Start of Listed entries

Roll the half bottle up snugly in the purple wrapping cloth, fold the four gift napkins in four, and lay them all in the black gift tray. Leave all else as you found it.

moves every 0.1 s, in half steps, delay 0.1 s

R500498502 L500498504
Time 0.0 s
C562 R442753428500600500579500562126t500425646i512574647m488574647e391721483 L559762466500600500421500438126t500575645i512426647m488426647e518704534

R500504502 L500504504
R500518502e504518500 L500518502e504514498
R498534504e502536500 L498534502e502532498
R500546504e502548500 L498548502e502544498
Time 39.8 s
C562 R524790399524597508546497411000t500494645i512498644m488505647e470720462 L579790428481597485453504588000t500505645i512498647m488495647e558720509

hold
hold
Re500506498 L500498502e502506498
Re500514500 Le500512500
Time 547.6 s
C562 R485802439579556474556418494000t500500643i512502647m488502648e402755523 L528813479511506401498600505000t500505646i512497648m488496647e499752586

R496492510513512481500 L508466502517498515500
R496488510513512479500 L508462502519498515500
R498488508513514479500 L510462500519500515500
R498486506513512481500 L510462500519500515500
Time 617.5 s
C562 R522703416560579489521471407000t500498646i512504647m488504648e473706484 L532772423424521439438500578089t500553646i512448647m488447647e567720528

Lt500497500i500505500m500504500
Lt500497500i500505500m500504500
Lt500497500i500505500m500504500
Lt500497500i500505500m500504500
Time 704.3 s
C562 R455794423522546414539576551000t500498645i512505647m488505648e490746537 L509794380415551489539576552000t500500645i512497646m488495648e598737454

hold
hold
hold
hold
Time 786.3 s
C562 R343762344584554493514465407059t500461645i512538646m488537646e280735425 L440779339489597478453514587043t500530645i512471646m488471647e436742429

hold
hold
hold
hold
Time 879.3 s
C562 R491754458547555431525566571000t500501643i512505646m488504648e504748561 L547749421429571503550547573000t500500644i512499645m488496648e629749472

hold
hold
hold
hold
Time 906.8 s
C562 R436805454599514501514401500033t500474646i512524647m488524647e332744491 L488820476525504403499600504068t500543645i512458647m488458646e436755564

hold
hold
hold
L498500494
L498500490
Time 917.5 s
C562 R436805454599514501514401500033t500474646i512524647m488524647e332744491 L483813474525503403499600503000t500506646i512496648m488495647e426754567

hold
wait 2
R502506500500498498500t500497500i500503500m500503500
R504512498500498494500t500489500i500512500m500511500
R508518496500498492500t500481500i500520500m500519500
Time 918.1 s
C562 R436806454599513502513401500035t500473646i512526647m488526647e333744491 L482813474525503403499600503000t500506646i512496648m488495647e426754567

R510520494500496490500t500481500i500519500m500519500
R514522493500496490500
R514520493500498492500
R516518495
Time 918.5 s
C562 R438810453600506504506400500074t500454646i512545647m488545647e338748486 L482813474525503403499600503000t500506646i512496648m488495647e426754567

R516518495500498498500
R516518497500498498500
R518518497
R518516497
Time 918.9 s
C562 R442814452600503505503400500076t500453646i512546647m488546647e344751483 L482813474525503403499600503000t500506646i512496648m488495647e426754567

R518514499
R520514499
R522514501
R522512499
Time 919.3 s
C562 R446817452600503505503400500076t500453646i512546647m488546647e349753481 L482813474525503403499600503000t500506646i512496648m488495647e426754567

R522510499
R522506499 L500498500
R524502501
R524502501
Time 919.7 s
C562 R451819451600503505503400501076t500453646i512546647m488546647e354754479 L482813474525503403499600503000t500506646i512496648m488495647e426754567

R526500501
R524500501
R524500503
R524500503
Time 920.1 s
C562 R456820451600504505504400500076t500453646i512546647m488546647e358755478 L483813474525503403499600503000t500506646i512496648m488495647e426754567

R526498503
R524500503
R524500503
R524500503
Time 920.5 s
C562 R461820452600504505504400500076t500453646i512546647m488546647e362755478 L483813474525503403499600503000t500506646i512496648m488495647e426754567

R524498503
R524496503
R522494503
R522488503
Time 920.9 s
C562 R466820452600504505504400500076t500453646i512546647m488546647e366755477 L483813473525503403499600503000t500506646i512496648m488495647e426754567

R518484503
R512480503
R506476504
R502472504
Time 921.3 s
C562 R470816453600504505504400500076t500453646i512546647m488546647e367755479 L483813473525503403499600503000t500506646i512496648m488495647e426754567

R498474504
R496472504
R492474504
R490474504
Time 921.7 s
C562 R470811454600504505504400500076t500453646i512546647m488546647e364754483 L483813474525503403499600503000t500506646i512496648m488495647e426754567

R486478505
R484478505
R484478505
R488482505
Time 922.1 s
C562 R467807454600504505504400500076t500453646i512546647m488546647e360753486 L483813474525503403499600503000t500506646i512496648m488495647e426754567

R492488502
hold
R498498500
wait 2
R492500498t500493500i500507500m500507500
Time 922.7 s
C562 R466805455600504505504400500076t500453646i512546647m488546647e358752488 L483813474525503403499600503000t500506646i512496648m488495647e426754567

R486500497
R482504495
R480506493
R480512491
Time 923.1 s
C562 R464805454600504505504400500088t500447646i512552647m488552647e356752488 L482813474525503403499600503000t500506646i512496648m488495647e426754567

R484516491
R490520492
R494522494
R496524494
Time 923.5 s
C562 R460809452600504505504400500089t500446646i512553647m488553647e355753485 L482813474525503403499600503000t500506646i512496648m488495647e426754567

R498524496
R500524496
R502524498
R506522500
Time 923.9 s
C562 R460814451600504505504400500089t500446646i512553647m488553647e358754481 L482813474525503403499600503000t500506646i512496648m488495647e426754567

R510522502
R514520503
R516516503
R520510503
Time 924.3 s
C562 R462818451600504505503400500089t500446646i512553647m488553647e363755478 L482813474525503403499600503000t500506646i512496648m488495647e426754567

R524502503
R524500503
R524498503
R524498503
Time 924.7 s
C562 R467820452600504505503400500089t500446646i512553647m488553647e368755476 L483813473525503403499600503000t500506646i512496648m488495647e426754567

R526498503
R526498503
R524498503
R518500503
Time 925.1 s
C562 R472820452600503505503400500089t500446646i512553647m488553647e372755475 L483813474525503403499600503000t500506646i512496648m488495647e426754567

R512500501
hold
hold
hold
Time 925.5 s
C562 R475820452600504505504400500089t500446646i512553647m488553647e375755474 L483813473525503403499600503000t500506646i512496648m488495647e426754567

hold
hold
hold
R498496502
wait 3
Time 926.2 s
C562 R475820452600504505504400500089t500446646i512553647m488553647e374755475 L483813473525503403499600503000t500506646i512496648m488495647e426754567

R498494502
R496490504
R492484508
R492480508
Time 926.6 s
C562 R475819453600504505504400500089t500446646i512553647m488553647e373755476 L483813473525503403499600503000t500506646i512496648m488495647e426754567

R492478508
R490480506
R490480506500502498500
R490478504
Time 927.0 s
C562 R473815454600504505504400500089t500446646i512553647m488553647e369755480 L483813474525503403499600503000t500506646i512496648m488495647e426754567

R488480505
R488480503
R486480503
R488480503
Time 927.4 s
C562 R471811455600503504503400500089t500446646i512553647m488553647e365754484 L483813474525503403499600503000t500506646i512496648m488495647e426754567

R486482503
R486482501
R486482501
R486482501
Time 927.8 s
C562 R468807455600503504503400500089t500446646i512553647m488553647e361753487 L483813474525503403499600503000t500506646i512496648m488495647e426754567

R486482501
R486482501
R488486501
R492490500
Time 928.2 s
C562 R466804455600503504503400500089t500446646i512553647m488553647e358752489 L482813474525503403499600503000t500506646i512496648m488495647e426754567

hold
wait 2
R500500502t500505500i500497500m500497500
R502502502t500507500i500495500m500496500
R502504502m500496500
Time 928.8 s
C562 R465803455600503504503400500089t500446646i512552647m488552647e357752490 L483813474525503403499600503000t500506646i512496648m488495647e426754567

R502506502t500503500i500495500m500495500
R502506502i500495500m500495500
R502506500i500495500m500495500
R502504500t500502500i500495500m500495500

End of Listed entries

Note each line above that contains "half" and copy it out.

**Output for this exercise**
Roll the half bottle up snugly in the purple wrapping cloth, fold the four gift napkins in four, and lay them all in the black gift tray. Leave all else as you found it.
moves every 0.1 s, in half steps, delay 0.1 s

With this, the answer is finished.